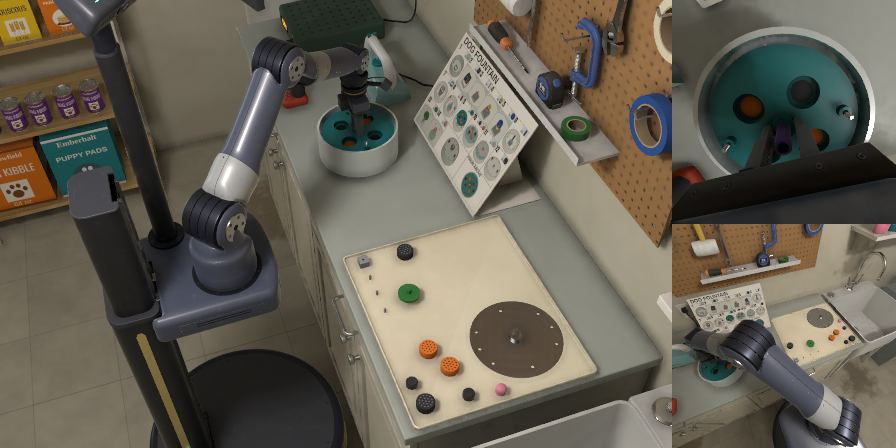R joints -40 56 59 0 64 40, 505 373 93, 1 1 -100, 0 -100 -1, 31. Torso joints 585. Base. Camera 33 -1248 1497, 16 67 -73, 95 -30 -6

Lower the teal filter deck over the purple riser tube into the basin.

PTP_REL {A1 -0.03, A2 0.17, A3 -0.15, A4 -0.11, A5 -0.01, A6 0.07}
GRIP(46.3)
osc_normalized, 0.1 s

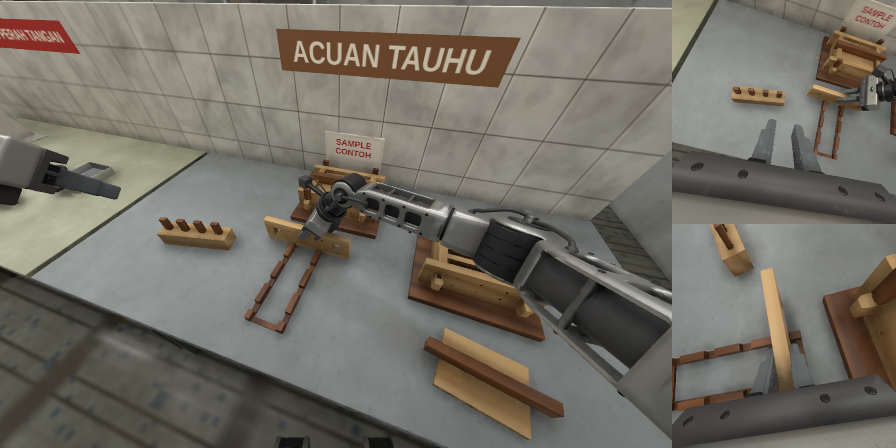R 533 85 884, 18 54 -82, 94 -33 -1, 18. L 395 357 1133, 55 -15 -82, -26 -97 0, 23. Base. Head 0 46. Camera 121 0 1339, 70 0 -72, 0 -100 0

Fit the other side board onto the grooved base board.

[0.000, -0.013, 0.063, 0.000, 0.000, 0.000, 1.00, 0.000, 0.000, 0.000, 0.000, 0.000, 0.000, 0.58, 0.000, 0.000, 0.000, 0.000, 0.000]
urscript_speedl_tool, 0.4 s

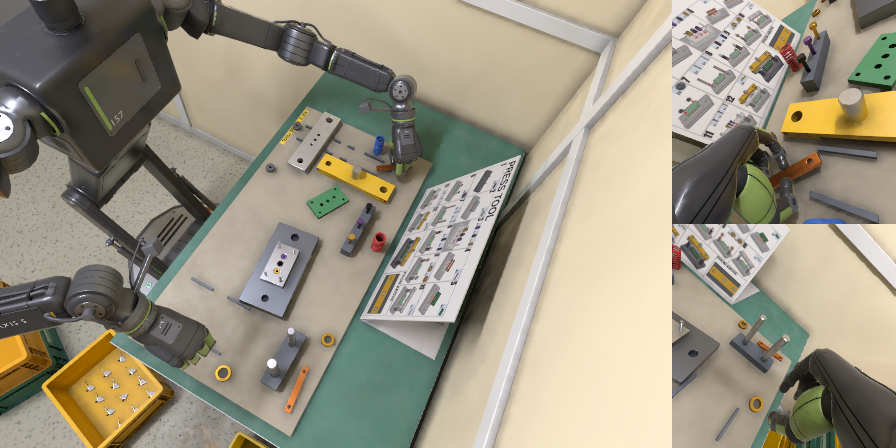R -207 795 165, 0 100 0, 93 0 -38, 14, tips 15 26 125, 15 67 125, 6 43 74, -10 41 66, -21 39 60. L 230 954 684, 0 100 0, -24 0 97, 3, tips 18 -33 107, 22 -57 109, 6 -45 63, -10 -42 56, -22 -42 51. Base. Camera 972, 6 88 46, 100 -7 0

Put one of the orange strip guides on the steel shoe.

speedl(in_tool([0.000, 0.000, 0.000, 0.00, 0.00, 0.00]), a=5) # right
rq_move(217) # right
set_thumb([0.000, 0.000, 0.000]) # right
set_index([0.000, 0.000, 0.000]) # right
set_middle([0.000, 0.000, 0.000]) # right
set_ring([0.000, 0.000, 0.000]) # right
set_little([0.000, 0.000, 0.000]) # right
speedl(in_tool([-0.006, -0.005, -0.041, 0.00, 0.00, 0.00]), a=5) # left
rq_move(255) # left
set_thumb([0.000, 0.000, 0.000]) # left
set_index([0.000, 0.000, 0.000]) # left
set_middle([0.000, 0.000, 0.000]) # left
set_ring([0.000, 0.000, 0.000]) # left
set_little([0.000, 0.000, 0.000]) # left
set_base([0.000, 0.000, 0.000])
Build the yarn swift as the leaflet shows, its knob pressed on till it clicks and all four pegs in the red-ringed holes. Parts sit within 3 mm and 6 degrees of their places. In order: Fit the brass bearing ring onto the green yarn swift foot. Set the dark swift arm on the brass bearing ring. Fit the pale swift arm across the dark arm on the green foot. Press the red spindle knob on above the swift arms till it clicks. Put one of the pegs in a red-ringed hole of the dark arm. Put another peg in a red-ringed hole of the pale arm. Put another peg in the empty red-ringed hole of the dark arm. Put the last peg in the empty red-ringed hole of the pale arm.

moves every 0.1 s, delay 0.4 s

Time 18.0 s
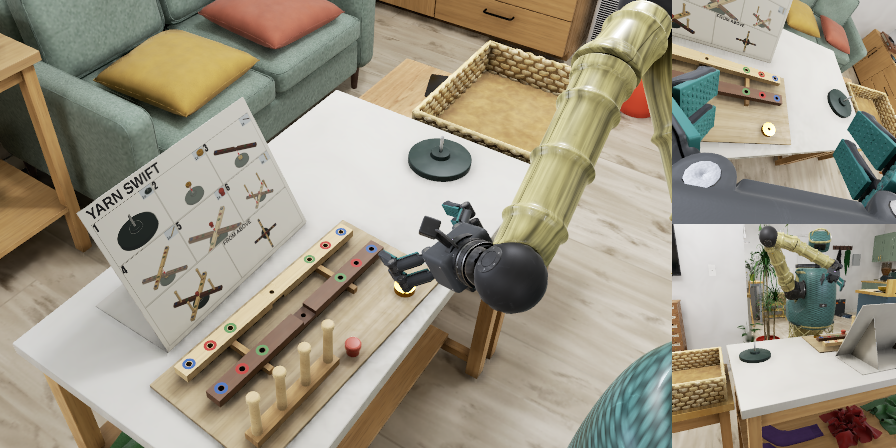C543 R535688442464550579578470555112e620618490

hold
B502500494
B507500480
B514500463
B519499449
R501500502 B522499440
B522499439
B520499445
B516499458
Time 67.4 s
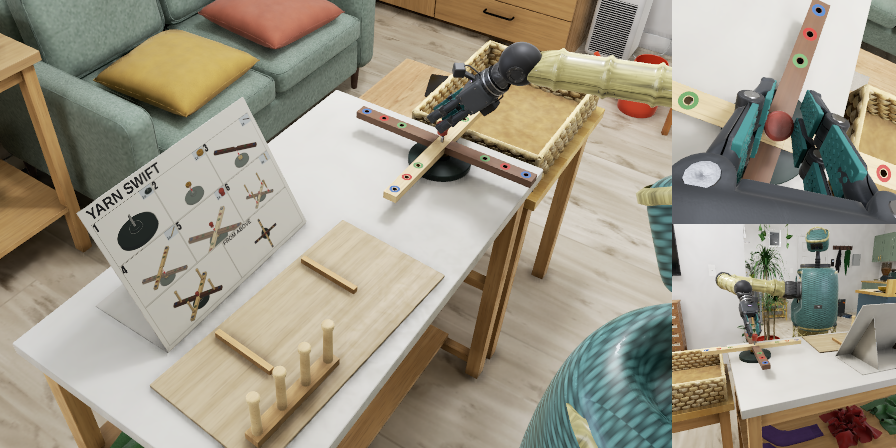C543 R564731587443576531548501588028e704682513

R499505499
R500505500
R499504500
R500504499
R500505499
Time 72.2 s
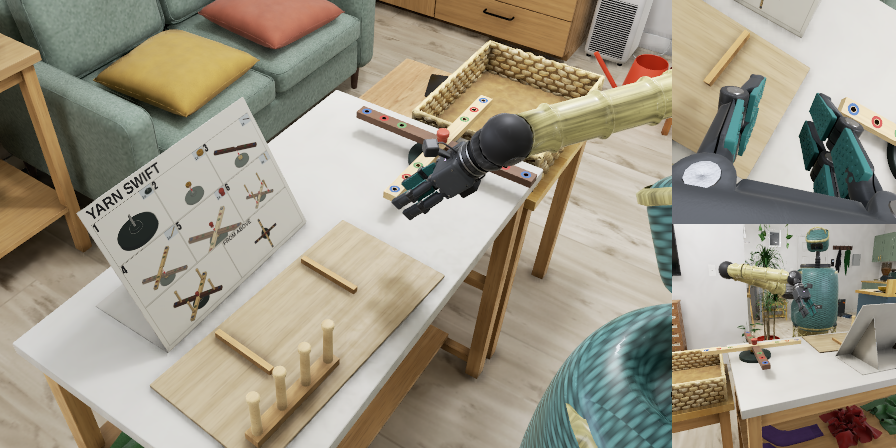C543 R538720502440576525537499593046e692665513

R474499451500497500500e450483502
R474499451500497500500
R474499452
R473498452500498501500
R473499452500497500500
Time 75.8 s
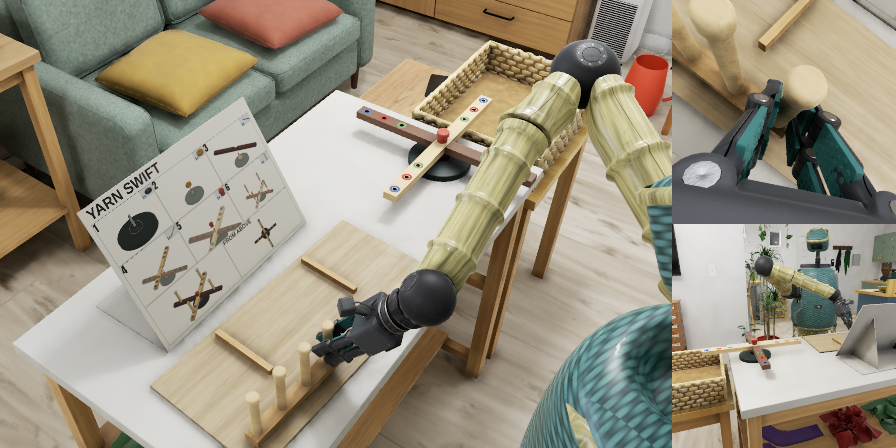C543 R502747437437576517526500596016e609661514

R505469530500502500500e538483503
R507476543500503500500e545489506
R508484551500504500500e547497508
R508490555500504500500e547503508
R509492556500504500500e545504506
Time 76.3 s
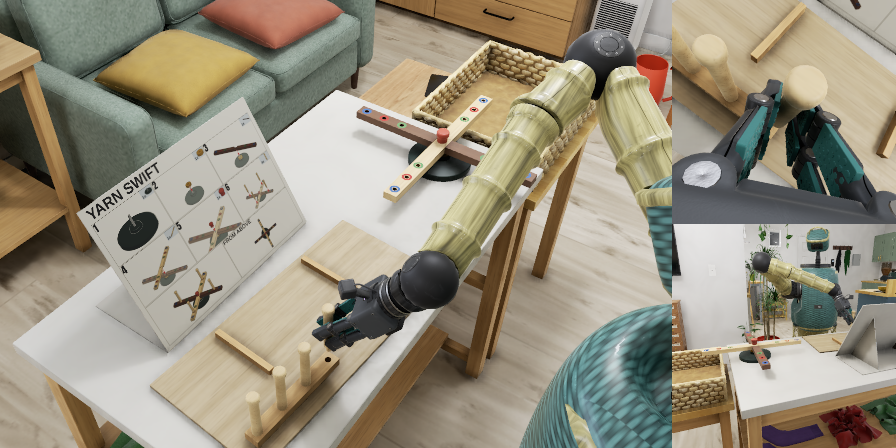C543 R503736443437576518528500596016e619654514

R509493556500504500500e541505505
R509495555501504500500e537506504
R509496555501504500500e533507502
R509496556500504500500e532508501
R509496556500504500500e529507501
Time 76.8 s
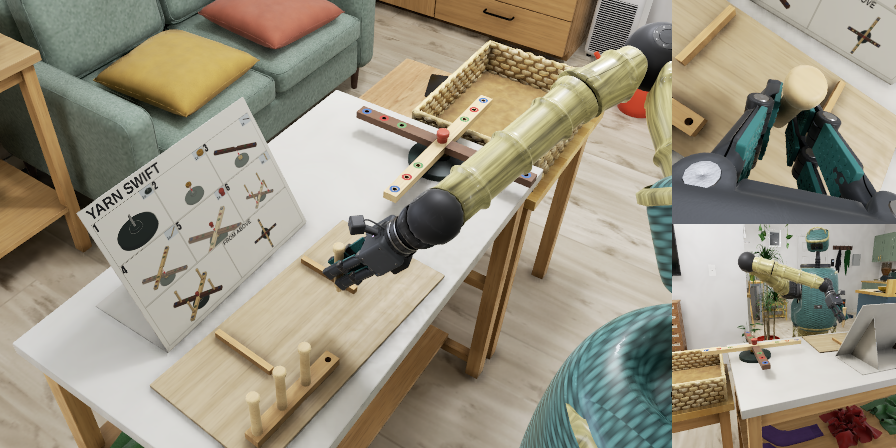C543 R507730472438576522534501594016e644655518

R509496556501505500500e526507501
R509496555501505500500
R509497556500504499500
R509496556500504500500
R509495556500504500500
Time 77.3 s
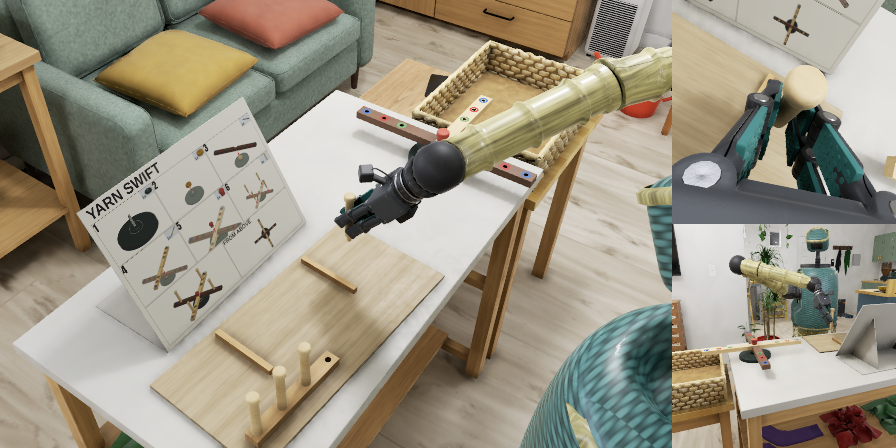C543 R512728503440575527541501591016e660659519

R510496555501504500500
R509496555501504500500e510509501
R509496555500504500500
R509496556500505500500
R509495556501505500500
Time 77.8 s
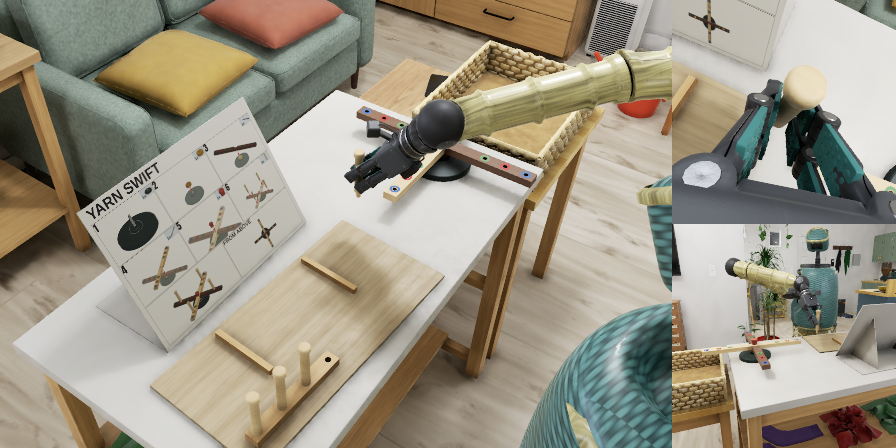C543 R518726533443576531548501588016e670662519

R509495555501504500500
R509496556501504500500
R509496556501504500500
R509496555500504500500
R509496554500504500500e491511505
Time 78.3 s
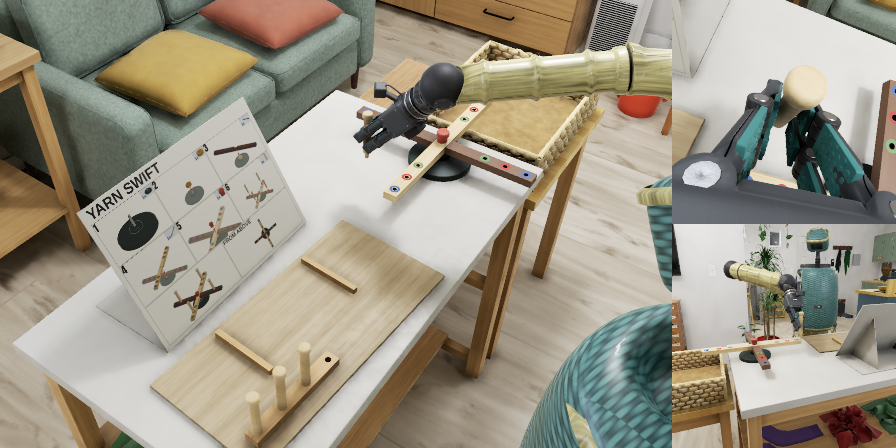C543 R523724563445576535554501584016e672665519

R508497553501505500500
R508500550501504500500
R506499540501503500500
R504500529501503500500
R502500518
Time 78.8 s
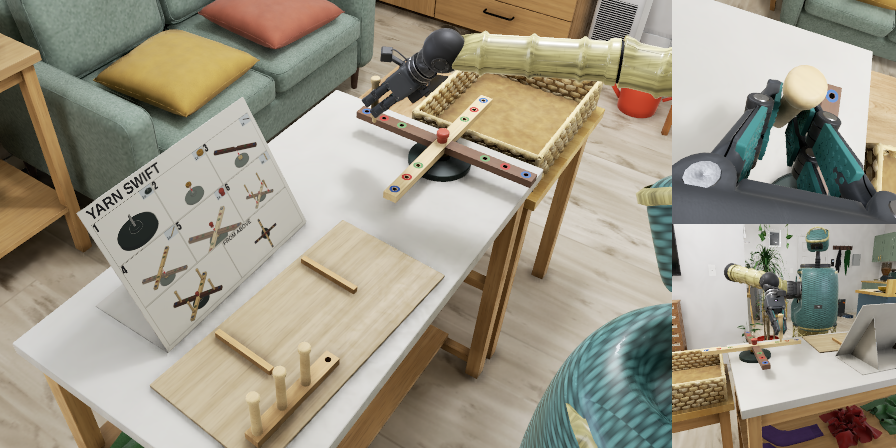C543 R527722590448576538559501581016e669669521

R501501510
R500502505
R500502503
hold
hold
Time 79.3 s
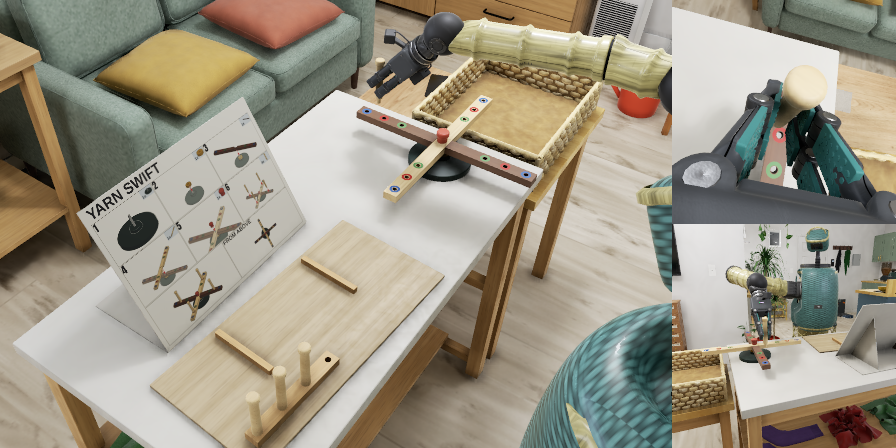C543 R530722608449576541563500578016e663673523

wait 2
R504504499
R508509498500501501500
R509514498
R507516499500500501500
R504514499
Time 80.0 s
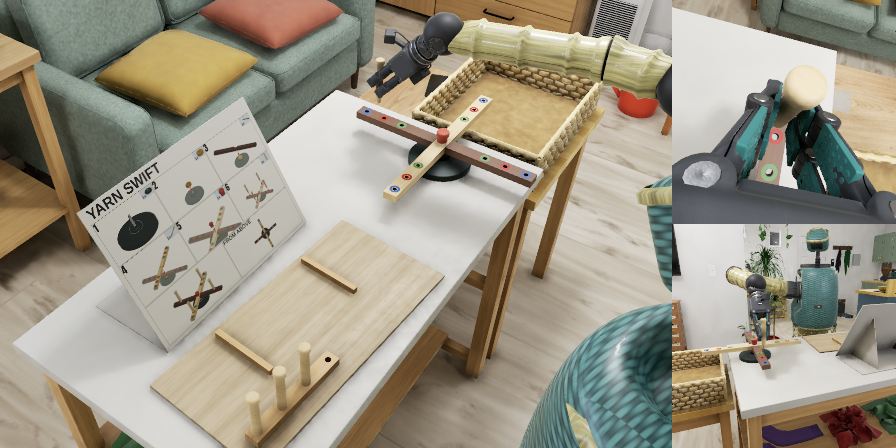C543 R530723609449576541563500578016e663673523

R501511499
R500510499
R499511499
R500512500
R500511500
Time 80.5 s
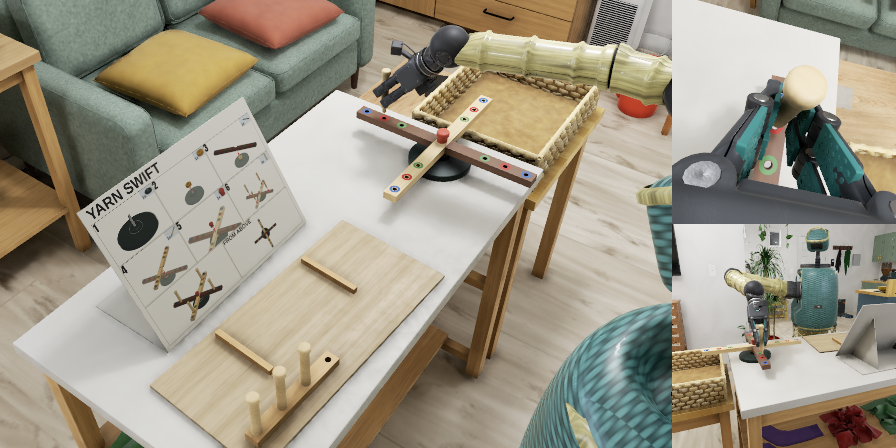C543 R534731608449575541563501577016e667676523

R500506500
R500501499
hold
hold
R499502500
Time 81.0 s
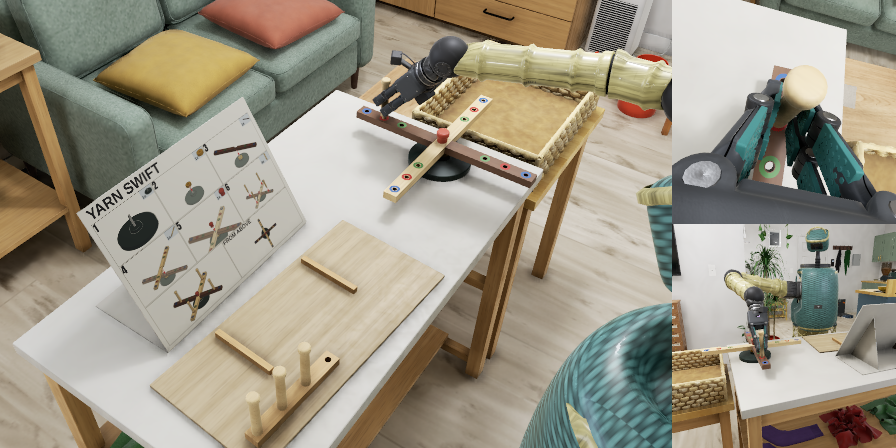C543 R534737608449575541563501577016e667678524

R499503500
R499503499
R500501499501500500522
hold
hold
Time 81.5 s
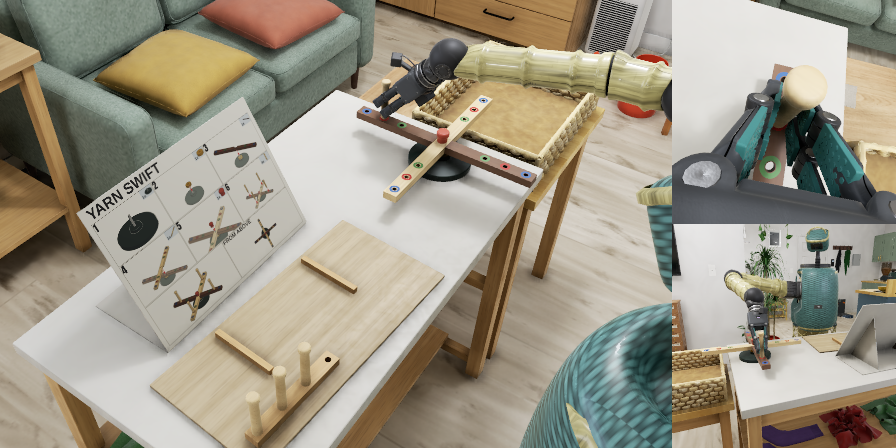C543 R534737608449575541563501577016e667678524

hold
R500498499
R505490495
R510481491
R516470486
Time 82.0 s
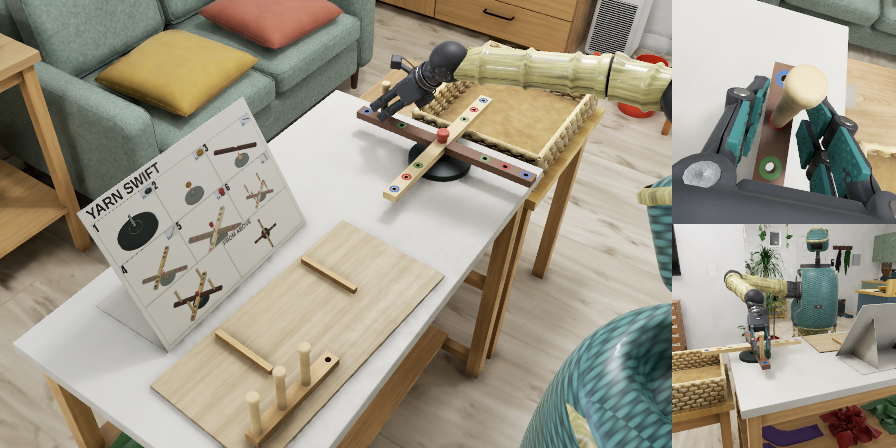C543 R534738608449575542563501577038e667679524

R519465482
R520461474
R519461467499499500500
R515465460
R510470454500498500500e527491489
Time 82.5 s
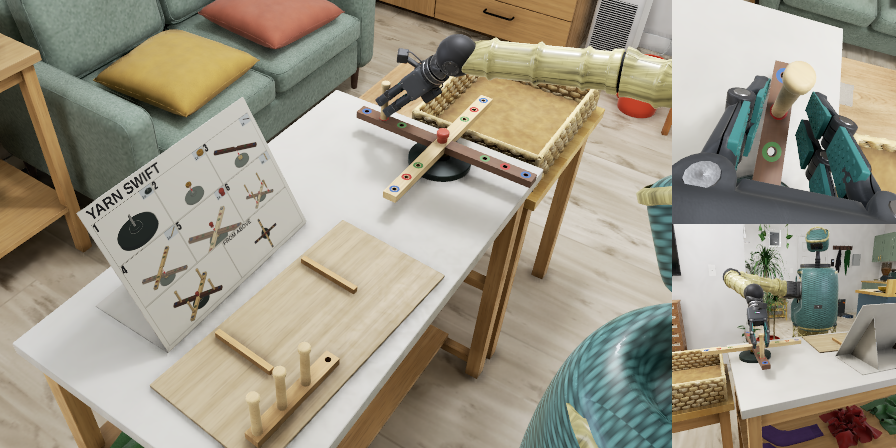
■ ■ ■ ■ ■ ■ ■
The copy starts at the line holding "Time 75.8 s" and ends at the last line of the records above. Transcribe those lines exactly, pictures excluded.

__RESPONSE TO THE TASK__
Time 75.8 s
C543 R502747437437576517526500596016e609661514

R505469530500502500500e538483503
R507476543500503500500e545489506
R508484551500504500500e547497508
R508490555500504500500e547503508
R509492556500504500500e545504506
Time 76.3 s
C543 R503736443437576518528500596016e619654514

R509493556500504500500e541505505
R509495555501504500500e537506504
R509496555501504500500e533507502
R509496556500504500500e532508501
R509496556500504500500e529507501
Time 76.8 s
C543 R507730472438576522534501594016e644655518

R509496556501505500500e526507501
R509496555501505500500
R509497556500504499500
R509496556500504500500
R509495556500504500500
Time 77.3 s
C543 R512728503440575527541501591016e660659519

R510496555501504500500
R509496555501504500500e510509501
R509496555500504500500
R509496556500505500500
R509495556501505500500
Time 77.8 s
C543 R518726533443576531548501588016e670662519

R509495555501504500500
R509496556501504500500
R509496556501504500500
R509496555500504500500
R509496554500504500500e491511505
Time 78.3 s
C543 R523724563445576535554501584016e672665519

R508497553501505500500
R508500550501504500500
R506499540501503500500
R504500529501503500500
R502500518
Time 78.8 s
C543 R527722590448576538559501581016e669669521

R501501510
R500502505
R500502503
hold
hold
Time 79.3 s
C543 R530722608449576541563500578016e663673523

wait 2
R504504499
R508509498500501501500
R509514498
R507516499500500501500
R504514499
Time 80.0 s
C543 R530723609449576541563500578016e663673523

R501511499
R500510499
R499511499
R500512500
R500511500
Time 80.5 s
C543 R534731608449575541563501577016e667676523

R500506500
R500501499
hold
hold
R499502500
Time 81.0 s
C543 R534737608449575541563501577016e667678524

R499503500
R499503499
R500501499501500500522
hold
hold
Time 81.5 s
C543 R534737608449575541563501577016e667678524

hold
R500498499
R505490495
R510481491
R516470486
Time 82.0 s
C543 R534738608449575542563501577038e667679524

R519465482
R520461474
R519461467499499500500
R515465460
R510470454500498500500e527491489
Time 82.5 s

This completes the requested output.